TCP health checks verify that a port accepts connections by completing a TCP handshake, while HTTP health checks make actual HTTP requests to specific endpoints and evaluate response codes. TCP probes only confirm network-level connectivity, whereas HTTP probes can verify application-level health including dependency status and resource availability.

When should you use TCP probes instead of HTTP health checks?

Use TCP probes for stateless infrastructure components like reverse proxies, non-HTTP protocols such as databases or message queues, and performance-critical scenarios where sub-millisecond probe latency is required. TCP probes are appropriate when connection acceptance directly indicates service readiness without complex application state.

How do health check intervals affect application reliability in 2025?

Health check intervals balance failure detection speed against probe overhead. Shorter intervals (5-10 seconds) enable faster failure detection but increase load on instances. Modern best practice uses 10-15 second intervals with low healthy/unhealthy thresholds (2-3 consecutive failures) to achieve sub-minute failure detection without excessive overhead.

What happens when health check endpoints are too comprehensive?

Overly comprehensive health checks that query multiple dependencies or perform expensive operations can create cascading failures. During incidents when systems are already stressed, health check traffic itself can overwhelm instances, causing healthy servers to fail probes and be removed from rotation, amplifying the outage.

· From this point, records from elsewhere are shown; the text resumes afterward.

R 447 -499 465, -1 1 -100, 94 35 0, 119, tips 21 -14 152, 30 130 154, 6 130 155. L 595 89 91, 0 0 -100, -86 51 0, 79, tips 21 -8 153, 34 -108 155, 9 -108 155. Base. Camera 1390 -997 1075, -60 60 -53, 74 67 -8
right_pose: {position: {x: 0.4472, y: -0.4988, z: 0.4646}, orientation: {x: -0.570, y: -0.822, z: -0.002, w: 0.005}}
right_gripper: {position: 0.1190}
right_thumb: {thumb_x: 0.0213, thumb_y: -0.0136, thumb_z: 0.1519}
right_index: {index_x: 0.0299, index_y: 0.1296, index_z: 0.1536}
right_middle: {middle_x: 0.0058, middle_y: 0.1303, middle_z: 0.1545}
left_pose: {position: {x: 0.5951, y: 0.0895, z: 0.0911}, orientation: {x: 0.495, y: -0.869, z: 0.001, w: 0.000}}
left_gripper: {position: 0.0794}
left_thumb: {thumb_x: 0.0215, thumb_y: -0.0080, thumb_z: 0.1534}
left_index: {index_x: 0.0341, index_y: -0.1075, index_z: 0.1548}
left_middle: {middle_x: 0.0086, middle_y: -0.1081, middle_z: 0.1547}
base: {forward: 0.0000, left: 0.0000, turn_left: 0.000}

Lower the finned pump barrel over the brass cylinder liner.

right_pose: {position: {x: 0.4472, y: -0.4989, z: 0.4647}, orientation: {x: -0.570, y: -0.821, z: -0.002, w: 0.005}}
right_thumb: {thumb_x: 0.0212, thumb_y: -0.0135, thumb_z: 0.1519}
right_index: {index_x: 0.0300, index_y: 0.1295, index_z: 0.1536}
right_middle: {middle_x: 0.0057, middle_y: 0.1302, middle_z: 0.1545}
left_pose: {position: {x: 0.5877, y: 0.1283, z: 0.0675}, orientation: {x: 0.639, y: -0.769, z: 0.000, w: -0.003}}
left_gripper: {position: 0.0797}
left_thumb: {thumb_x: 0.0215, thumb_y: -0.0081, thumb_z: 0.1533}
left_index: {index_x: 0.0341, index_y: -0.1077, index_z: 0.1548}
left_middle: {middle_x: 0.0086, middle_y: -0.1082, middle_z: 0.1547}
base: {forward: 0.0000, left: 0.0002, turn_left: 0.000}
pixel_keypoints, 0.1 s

How should health checks work with Kubernetes liveness and readiness probes?

Kubernetes liveness probes should use simple checks (TCP or basic HTTP) that only fail when the container must be restarted. Readiness probes should perform comprehensive dependency checks to determine traffic eligibility. Startup probes should have generous failure thresholds to accommodate slow initialization without triggering premature liveness failures.

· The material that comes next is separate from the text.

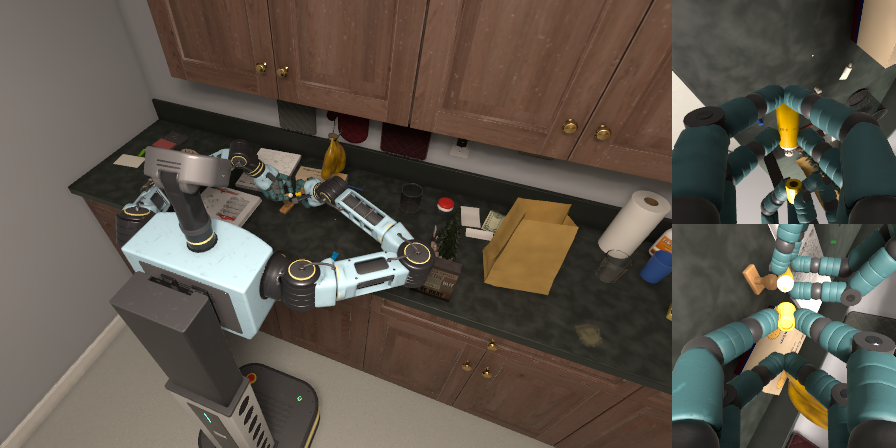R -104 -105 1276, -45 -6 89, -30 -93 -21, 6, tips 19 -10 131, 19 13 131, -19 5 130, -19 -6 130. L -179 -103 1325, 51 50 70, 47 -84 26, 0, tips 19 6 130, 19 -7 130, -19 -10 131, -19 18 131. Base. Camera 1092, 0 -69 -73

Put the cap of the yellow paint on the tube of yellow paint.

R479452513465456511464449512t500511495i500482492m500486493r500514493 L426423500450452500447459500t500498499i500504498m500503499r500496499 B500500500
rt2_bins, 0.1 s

Best way to implement health checks for microservices with many dependencies?

Implement tiered health checks where critical dependencies (database, authentication) cause hard failures (503 response), while non-critical dependencies (caching, analytics) cause degraded status (200 response with warning). Cache health check results for 5-10 seconds and use circuit breakers to prevent cascading failures when dependencies are unavailable.

When should you avoid using HTTP health checks?

Avoid HTTP health checks for pure TCP services, when probe overhead significantly impacts performance, or when the HTTP layer adds unnecessary complexity. Also avoid them when health endpoints cannot be implemented without creating circular dependencies or when the application cannot reliably determine its own health state.

Conclusion

Choosing between TCP and HTTP health probes fundamentally depends on what "healthy" means for your specific application. TCP probes provide fast, low-overhead connection verification suitable for infrastructure components and stateless services. HTTP probes enable application-aware health monitoring essential for stateful services with complex dependencies.

Modern production systems in 2025 typically require both: TCP probes for infrastructure layers and HTTP probes with tiered health checks for application services. Implement separate liveness and readiness endpoints, cache health check results to prevent probe storms, and set aggressive timeouts to quickly detect degraded instances.

Start by auditing your current health check configuration. Identify services using TCP probes that should verify application-level health. Implement comprehensive HTTP health endpoints with dependency checking, result caching, and graceful degradation. Test failure scenarios to verify probes correctly remove unhealthy instances without causing cascading failures. Monitor health check metrics alongside application performance to continuously refine your configuration as your architecture evolves.